Kalau dulu sekali, masyarakat masih banyak yang menunggu adzan magrib sampai menonton siaran televisi, sekarang cenderung berkurang. Kemajuan teknologi informasi membuat publik dapat dengan mudah mengakses waktu berbuka puasa melalui telepon selulernya, selain tentu kalau memasang alarm di berbagai aplikasi. Menikmati hiburan religius, ceramah agama, pengajian lewat ponsel juga menjadi kecenderungan baru.
Saya pernah merasakan bertahun-tahun berbuka puasa di tengah kemacetan lalu lintas sepulang dari kantor. Bertolak dari Olimo, Mangga Besar, pukul 17.00 adzan selalu terdengar ketika mobil masih berada di Jalan Sudirman, biasanya dekat Hotel Sahid atau menjelang Semanggi. Buka dengan air putih dan jajanan ringan yang sudah disiapkan dari kantor.
Waktu itu juga belum ada KRL, yang ada adalah kereta Odong-Odong, istilah masyarakat, yang gerbongnya sering tidak dapat menampung penumpang.

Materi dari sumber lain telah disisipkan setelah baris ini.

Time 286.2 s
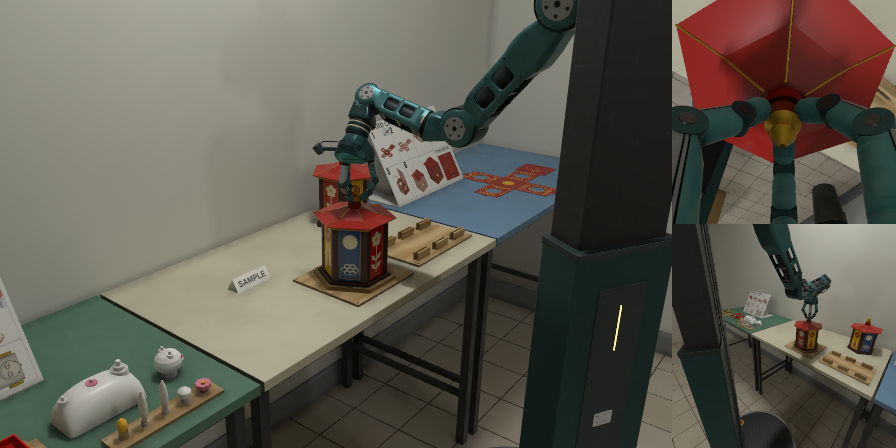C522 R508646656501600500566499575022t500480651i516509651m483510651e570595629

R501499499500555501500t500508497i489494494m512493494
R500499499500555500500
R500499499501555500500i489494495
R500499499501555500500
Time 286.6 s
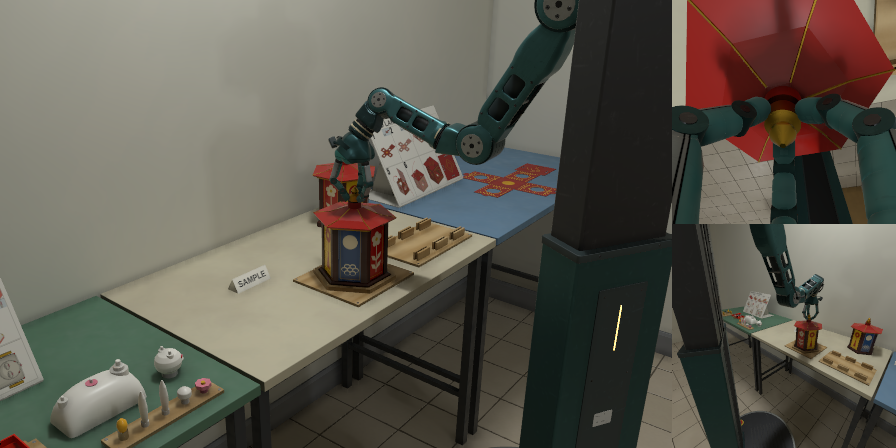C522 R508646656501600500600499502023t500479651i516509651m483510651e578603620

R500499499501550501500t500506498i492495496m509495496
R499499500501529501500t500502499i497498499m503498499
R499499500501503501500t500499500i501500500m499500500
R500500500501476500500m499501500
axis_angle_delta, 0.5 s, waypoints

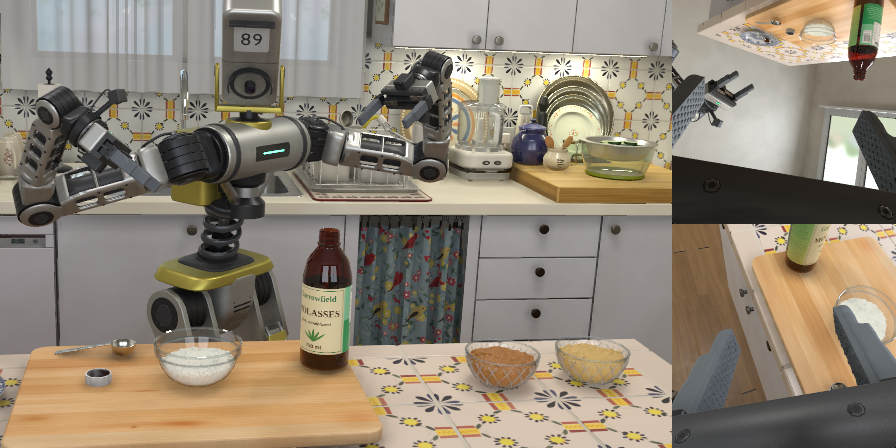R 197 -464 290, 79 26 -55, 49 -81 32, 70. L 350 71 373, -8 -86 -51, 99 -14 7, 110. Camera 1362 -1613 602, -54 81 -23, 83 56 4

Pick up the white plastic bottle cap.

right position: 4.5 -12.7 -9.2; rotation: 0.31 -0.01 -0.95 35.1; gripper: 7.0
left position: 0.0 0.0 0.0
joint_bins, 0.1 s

Dan di dalamnya ada pedagang aneka barang dan rombongan pengamen yang selalu mendesak ketika ingin lewat.
Naik kereta juga tidak praktis karena harus terlebih dulu ke Stasiun Tanah Abang menuju Sudimara. Kalau naik bus Mayasari Bhakti jurusan Kota-Ciputat, biasanya susah dapat bangku. Lagipula sering banyak pencopet dan membawa perasaan kurang aman.

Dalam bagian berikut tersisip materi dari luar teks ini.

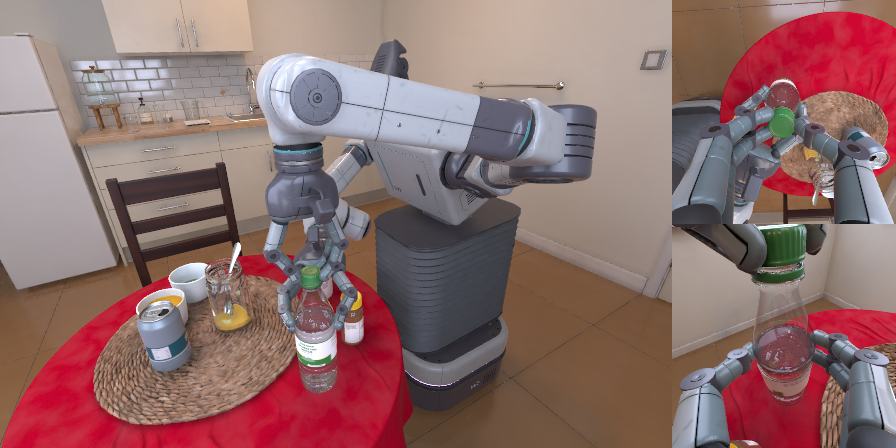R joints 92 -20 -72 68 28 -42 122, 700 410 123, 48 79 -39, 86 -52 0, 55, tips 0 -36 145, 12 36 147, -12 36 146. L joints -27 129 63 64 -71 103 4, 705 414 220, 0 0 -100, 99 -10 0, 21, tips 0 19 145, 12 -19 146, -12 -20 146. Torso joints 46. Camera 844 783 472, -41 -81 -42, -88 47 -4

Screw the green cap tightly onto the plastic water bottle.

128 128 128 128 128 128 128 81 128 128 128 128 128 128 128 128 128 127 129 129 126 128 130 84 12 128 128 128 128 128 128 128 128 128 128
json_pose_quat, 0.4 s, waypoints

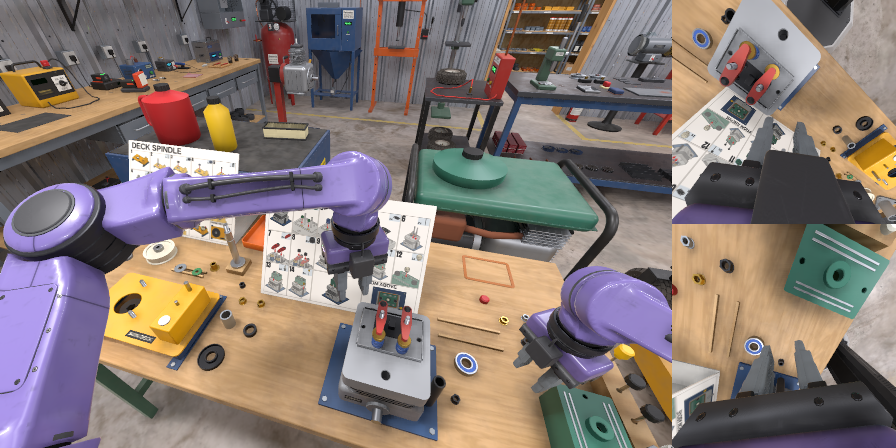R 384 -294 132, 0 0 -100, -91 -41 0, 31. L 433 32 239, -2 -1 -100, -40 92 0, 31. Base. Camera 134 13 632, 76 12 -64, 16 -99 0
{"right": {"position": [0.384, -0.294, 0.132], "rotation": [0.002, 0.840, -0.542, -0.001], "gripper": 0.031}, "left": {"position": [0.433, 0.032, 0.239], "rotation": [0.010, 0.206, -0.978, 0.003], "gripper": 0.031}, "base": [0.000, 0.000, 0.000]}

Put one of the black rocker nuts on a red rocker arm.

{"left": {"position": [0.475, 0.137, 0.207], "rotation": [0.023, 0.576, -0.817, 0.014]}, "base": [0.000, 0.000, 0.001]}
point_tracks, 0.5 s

Waktu itu jalur saya adalah Jalan Hayam Wuruk, Medan Merdeka Barat, Jalan Thamrin, Sudirman, Pakubowono, Gandaria, Iskandar Muda, Tanah Kusir, Jalan Veteran, Rempoa, Ciputat. Belum ada jalan tol JORR yang membuat ada pilihan via Tomang atau via Ciledug. Waktu perjalanan kadang mencapai 2 jam 30 menit.